Письмо Чеда было прицеплено скрепкой к размытой фотографии: они вдвоем на берегу озера знойным днем. Она с длинной косой, в мешковатой футболке, застенчиво улыбается, пряча взгляд; Чед рослый, загорелый, с золотым локоном на лбу. Стоит с ней в обнимку, смотрит на нее так, будто не верит своему счастью.
Я сняла копии с фотографий и показаний, а папку отправила обратно Фрэнку, с запиской: “Спасибо!” А на другой день отпросилась с работы пораньше, навестить Эбби.
Новый ее адрес был указан в деле. Она жила в районе Ренела, в студгородке, в небольшом облупленном доме с запущенным газоном и длинным рядом дверных звонков. Я долго стояла на тротуаре, прислонившись к перилам. Пять вечера, она вот-вот придет – привычки меняются медленно; пусть увидит меня издалека, соберется с силами, подготовится к встрече.
Через полчаса она показалась из-за угла, в длинном сером пальто, с пакетами в руках. Лица ее было не разглядеть, но легкую, упругую походку я еще издали узнала. Заметив меня, она отшатнулась, чуть не выронив пакеты, и застыла посреди тротуара, не зная, то ли идти домой, то ли развернуться и бежать без оглядки, все равно куда; наконец, втянув голову в плечи и вдохнув поглубже, направилась ко мне. Вспомнилось первое утро – мы сидели тогда на кухне, и я подумала, что при иных обстоятельствах мы бы с ней подружились.
У ворот она замерла, пристально изучая каждую черточку моего лица.
– Я бы избила тебя до полусмерти, – сказала наконец она.
Вряд ли у нее хватило бы сил. Эбби заметно осунулась, волосы, стянутые в узел, подчеркивали, как заострились ее черты, но не только это в ней переменилось – лицо потускнело, кожа увяла. Впервые за все это время я представила, какой она будет в старости – прямой и жилистой, злой на язык, с потухшим взглядом.
– Есть за что, – ответила я.
– Что тебе нужно?
– Пять минут, – сказала я. – Мы кое-что разузнали о Лекси. Думаю, тебе будет интересно. Может… Не знаю. Может, пригодится.
Мимо пронесся долговязый юнец в “мартенсах” и в наушниках, влетел в подъезд, хлопнув дверью.
– Можно зайти? Или здесь поговорим. Минут пять, не больше.
– Еще раз: как тебя зовут? Нам говорили, да я забыла.
– Кэсси Мэддокс.
– Детектив Кэсси Мэддокс, – повторила Эбби. И, чуть помедлив, повесила на руку один из пакетов и полезла в карман за ключами. – Ладно уж, заходи.
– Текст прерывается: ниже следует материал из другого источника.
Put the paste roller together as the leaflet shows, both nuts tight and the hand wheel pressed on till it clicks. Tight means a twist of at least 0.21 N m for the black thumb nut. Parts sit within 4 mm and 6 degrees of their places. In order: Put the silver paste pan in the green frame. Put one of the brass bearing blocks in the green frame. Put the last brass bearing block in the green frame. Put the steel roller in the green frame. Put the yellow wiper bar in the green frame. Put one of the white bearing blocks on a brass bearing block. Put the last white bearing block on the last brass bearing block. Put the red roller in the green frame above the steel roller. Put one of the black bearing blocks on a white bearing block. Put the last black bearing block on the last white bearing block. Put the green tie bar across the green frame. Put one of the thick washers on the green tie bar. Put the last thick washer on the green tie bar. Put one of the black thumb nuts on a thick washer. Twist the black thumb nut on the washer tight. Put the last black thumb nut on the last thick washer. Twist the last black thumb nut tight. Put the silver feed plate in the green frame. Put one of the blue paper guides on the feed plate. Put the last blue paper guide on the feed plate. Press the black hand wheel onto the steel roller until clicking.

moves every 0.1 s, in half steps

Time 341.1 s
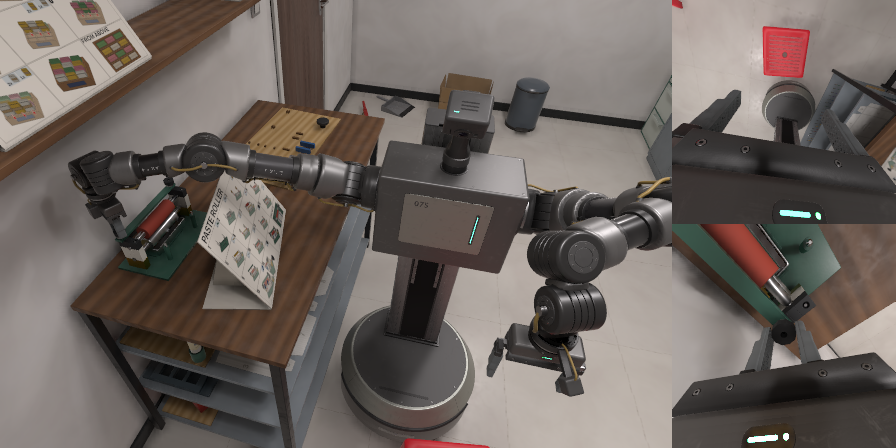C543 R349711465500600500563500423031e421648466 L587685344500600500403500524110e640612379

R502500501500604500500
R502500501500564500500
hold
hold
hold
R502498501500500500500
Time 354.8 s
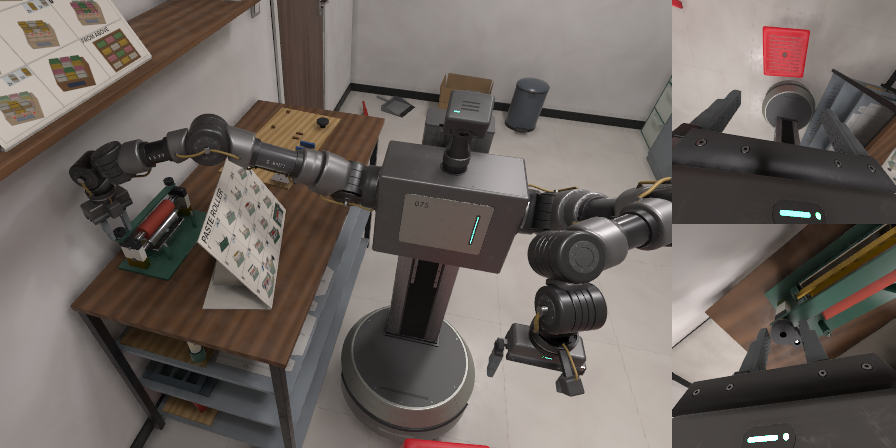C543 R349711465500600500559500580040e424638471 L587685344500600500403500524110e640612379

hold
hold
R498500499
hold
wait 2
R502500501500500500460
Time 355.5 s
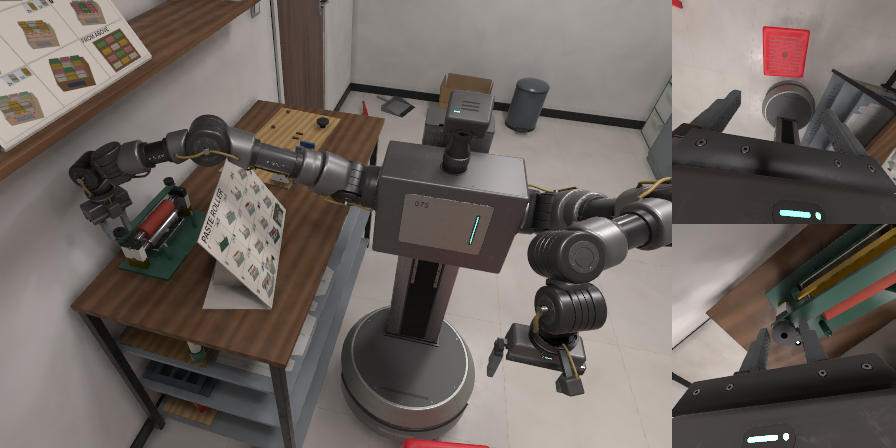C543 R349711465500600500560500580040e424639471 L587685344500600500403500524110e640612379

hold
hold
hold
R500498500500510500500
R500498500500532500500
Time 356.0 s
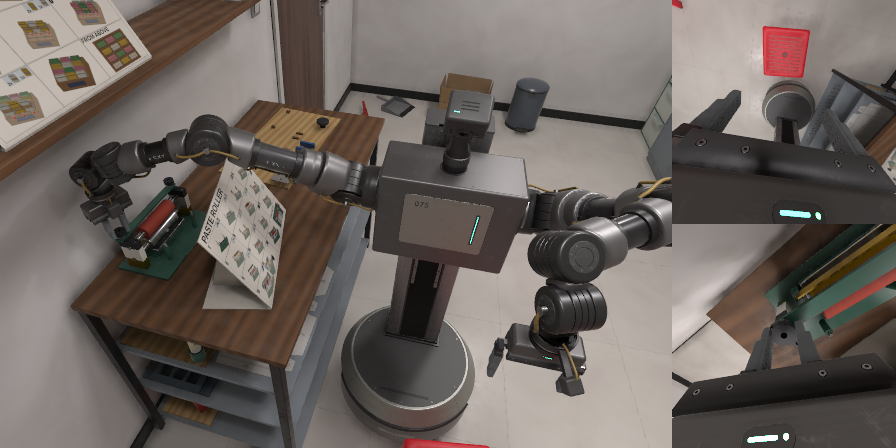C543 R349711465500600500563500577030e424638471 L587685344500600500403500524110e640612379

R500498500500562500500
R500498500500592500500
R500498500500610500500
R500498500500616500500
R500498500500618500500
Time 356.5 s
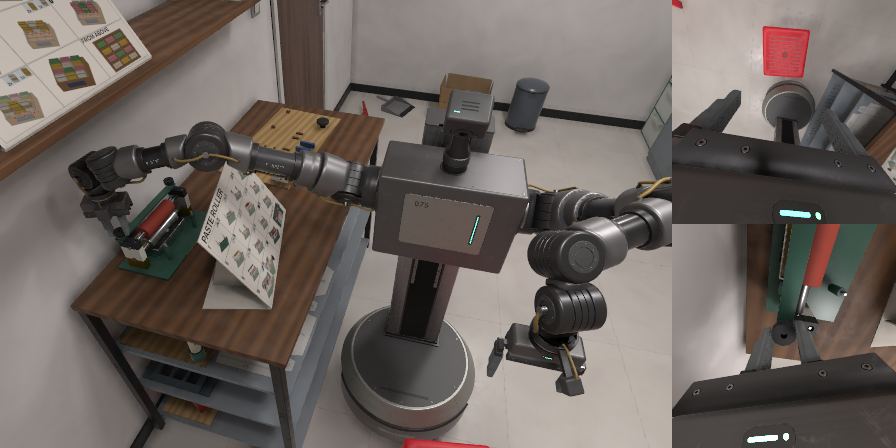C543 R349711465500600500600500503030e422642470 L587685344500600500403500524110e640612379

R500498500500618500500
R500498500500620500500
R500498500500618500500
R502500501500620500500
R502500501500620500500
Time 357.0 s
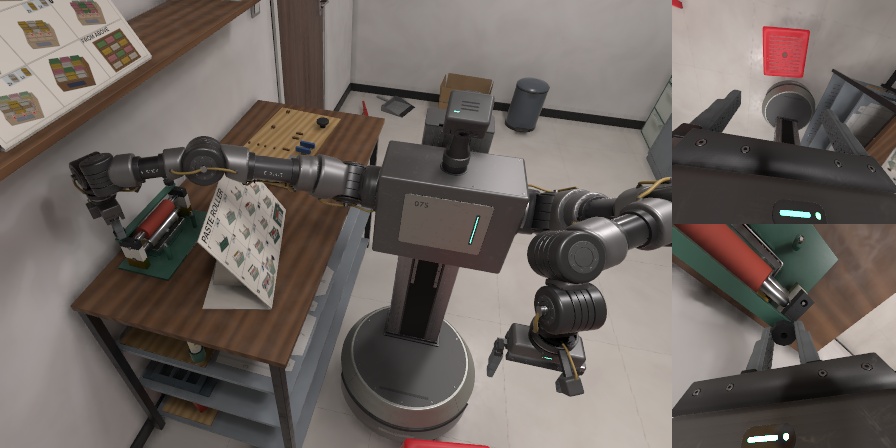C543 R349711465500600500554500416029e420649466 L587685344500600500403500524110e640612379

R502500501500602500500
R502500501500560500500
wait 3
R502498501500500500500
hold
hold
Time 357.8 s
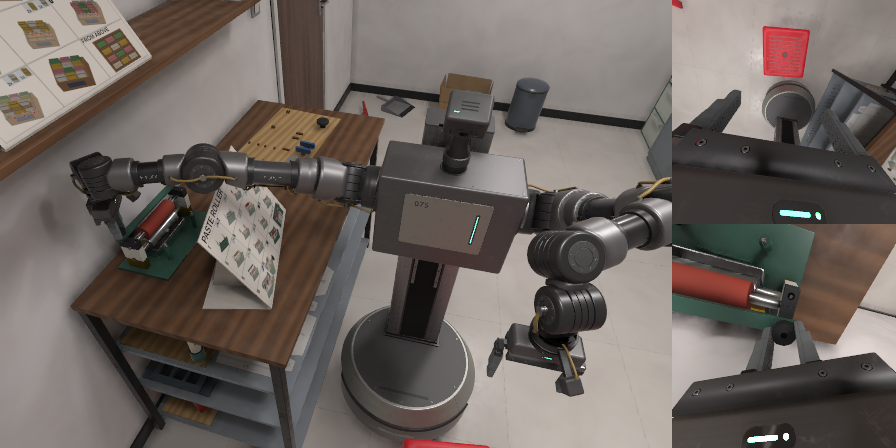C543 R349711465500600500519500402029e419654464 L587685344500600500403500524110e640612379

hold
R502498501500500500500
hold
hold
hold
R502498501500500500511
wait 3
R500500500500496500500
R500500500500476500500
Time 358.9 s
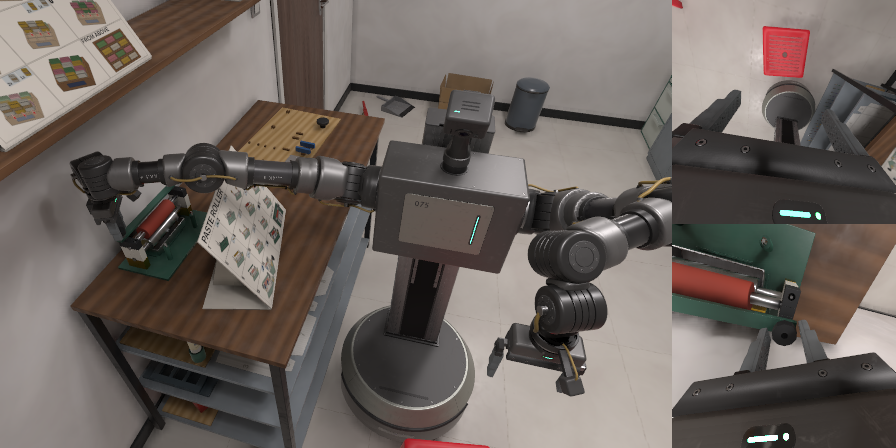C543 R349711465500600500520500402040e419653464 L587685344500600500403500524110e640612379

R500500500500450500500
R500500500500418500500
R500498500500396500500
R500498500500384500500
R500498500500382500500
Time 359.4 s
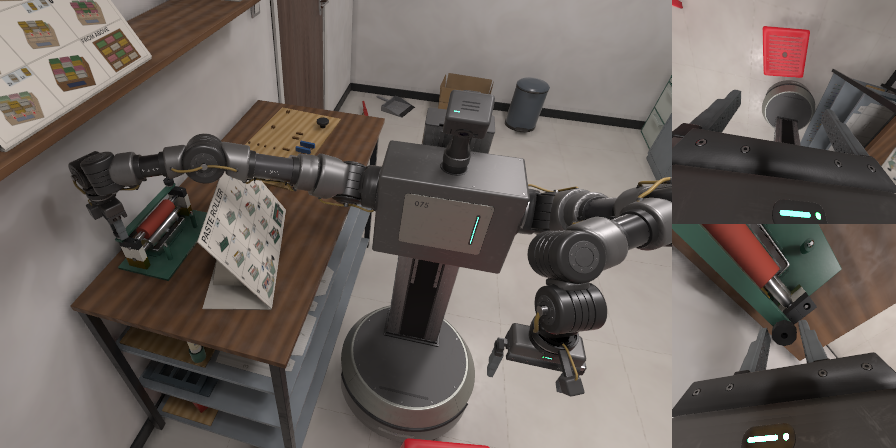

А попрошу уйти – уйдешь.
Я кивнула.
Квартирка у нее была однокомнатная, в глубине второго этажа, меньше моей и проще обставлена: узкая кровать, кресло, мини-холодильник, забитый досками камин, у окна крохотный столик и стул; ни кухни, ни ванной, голые стены, пустая каминная полка. Вечер был теплый, но когда я переступила порог, то будто в ледяную воду окунулась. На потолке темнели пятна от сырости, но квартирка сияла чистотой, а в большое створчатое окно, выходившее на запад, лился печальный закатный свет. Я вспомнила комнату Эбби в “Боярышнике” – роскошное, с любовью свитое гнездышко.
Эбби опустила на пол пакеты, скинула пальто, повесила на дверь. От пакетов у нее на запястьях остались красные полосы, как от наручников.
– Не думай, не такая уж она дерьмовая, – сказала Эбби с вызовом, но в голосе сквозила усталость. – Даже с отдельной ванной. На площадке, но тут уж ничего не поделаешь.
– Никакая она не дерьмовая, – ответила я, почти не покривив душой, доводилось мне жить в местах и похуже. – Просто я ожидала… Думала, вам страховку выплатят или что-то вроде. За дом.
Эбби сжала губы.
– Страховки у нас не было. Думали, раз он столько лет простоял, лучше мы эти деньги вложим в ремонт. Идиоты.
Эбби открыла что-то похожее на стенной шкаф, внутри оказалась крохотная раковина, плита с двумя конфорками и два кухонных шкафчика.
– Участок мы продали. Неду. А что еще было делать? Он победил – а может, победила Лекси, или ваша братия, или тот тип, который дом поджег, не знаю. Словом, победили не мы.
– Тогда зачем здесь жить, – спросила я, – если не нравится?
Эбби передернула плечами. Стоя ко мне спиной, она раскладывала по полкам продукты – фасоль и помидоры в банках, дешевые кукурузные хлопья; из-под тоненького серого свитера выпирали лопатки, по-детски беззащитные.